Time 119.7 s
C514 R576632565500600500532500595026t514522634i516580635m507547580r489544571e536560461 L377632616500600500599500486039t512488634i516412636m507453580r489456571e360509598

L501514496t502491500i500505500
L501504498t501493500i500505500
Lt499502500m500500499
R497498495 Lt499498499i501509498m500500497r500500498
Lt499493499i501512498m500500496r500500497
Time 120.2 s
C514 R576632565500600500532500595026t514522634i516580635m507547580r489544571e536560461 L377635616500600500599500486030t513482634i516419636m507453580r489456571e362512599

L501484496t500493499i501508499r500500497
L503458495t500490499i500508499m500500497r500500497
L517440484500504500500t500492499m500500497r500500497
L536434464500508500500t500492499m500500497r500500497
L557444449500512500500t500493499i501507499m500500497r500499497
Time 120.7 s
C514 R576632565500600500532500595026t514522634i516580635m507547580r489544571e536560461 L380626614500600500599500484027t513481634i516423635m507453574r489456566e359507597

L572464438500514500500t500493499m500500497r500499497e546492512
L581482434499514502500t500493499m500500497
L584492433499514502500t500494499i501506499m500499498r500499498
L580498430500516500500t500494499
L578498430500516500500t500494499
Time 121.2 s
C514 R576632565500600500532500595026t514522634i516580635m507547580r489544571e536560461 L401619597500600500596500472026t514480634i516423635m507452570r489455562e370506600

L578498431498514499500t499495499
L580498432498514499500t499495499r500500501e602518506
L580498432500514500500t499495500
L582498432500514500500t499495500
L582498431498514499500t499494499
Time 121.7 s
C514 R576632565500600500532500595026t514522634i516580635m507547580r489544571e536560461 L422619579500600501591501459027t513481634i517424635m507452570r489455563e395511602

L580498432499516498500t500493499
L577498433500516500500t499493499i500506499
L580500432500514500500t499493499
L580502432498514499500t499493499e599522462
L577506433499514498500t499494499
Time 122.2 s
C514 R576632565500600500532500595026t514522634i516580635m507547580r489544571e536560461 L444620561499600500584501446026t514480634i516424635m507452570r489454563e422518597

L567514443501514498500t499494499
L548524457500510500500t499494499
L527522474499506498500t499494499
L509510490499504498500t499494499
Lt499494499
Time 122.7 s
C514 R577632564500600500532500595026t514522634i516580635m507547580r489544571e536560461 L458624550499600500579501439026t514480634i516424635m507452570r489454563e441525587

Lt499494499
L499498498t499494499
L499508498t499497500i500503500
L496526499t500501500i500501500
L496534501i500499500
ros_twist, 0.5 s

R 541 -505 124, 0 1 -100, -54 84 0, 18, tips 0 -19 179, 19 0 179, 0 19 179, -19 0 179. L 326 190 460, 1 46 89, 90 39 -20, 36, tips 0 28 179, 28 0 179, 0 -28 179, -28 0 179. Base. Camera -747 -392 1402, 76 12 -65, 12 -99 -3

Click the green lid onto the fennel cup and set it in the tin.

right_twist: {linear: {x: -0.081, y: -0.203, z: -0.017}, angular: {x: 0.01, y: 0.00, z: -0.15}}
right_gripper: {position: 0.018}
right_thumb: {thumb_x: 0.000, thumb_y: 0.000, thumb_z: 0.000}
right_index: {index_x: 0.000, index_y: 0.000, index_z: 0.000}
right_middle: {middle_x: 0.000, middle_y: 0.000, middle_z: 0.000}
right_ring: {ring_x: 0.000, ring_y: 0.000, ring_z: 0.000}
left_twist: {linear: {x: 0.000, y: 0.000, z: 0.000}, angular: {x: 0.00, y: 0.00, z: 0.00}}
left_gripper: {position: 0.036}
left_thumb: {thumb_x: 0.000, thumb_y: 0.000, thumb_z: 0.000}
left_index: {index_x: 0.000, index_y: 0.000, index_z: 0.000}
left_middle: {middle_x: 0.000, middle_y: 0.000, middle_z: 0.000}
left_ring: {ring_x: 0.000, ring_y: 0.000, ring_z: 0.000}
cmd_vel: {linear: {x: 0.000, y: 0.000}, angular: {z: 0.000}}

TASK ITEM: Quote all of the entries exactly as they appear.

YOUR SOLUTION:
Time 119.7 s
C514 R576632565500600500532500595026t514522634i516580635m507547580r489544571e536560461 L377632616500600500599500486039t512488634i516412636m507453580r489456571e360509598

L501514496t502491500i500505500
L501504498t501493500i500505500
Lt499502500m500500499
R497498495 Lt499498499i501509498m500500497r500500498
Lt499493499i501512498m500500496r500500497
Time 120.2 s
C514 R576632565500600500532500595026t514522634i516580635m507547580r489544571e536560461 L377635616500600500599500486030t513482634i516419636m507453580r489456571e362512599

L501484496t500493499i501508499r500500497
L503458495t500490499i500508499m500500497r500500497
L517440484500504500500t500492499m500500497r500500497
L536434464500508500500t500492499m500500497r500500497
L557444449500512500500t500493499i501507499m500500497r500499497
Time 120.7 s
C514 R576632565500600500532500595026t514522634i516580635m507547580r489544571e536560461 L380626614500600500599500484027t513481634i516423635m507453574r489456566e359507597

L572464438500514500500t500493499m500500497r500499497e546492512
L581482434499514502500t500493499m500500497
L584492433499514502500t500494499i501506499m500499498r500499498
L580498430500516500500t500494499
L578498430500516500500t500494499
Time 121.2 s
C514 R576632565500600500532500595026t514522634i516580635m507547580r489544571e536560461 L401619597500600500596500472026t514480634i516423635m507452570r489455562e370506600

L578498431498514499500t499495499
L580498432498514499500t499495499r500500501e602518506
L580498432500514500500t499495500
L582498432500514500500t499495500
L582498431498514499500t499494499
Time 121.7 s
C514 R576632565500600500532500595026t514522634i516580635m507547580r489544571e536560461 L422619579500600501591501459027t513481634i517424635m507452570r489455563e395511602

L580498432499516498500t500493499
L577498433500516500500t499493499i500506499
L580500432500514500500t499493499
L580502432498514499500t499493499e599522462
L577506433499514498500t499494499
Time 122.2 s
C514 R576632565500600500532500595026t514522634i516580635m507547580r489544571e536560461 L444620561499600500584501446026t514480634i516424635m507452570r489454563e422518597

L567514443501514498500t499494499
L548524457500510500500t499494499
L527522474499506498500t499494499
L509510490499504498500t499494499
Lt499494499
Time 122.7 s
C514 R577632564500600500532500595026t514522634i516580635m507547580r489544571e536560461 L458624550499600500579501439026t514480634i516424635m507452570r489454563e441525587

Lt499494499
L499498498t499494499
L499508498t499497500i500503500
L496526499t500501500i500501500
L496534501i500499500
ros_twist, 0.5 s

R 541 -505 124, 0 1 -100, -54 84 0, 18, tips 0 -19 179, 19 0 179, 0 19 179, -19 0 179. L 326 190 460, 1 46 89, 90 39 -20, 36, tips 0 28 179, 28 0 179, 0 -28 179, -28 0 179. Base. Camera -747 -392 1402, 76 12 -65, 12 -99 -3

Click the green lid onto the fennel cup and set it in the tin.

right_twist: {linear: {x: -0.081, y: -0.203, z: -0.017}, angular: {x: 0.01, y: 0.00, z: -0.15}}
right_gripper: {position: 0.018}
right_thumb: {thumb_x: 0.000, thumb_y: 0.000, thumb_z: 0.000}
right_index: {index_x: 0.000, index_y: 0.000, index_z: 0.000}
right_middle: {middle_x: 0.000, middle_y: 0.000, middle_z: 0.000}
right_ring: {ring_x: 0.000, ring_y: 0.000, ring_z: 0.000}
left_twist: {linear: {x: 0.000, y: 0.000, z: 0.000}, angular: {x: 0.00, y: 0.00, z: 0.00}}
left_gripper: {position: 0.036}
left_thumb: {thumb_x: 0.000, thumb_y: 0.000, thumb_z: 0.000}
left_index: {index_x: 0.000, index_y: 0.000, index_z: 0.000}
left_middle: {middle_x: 0.000, middle_y: 0.000, middle_z: 0.000}
left_ring: {ring_x: 0.000, ring_y: 0.000, ring_z: 0.000}
cmd_vel: {linear: {x: 0.000, y: 0.000}, angular: {z: 0.000}}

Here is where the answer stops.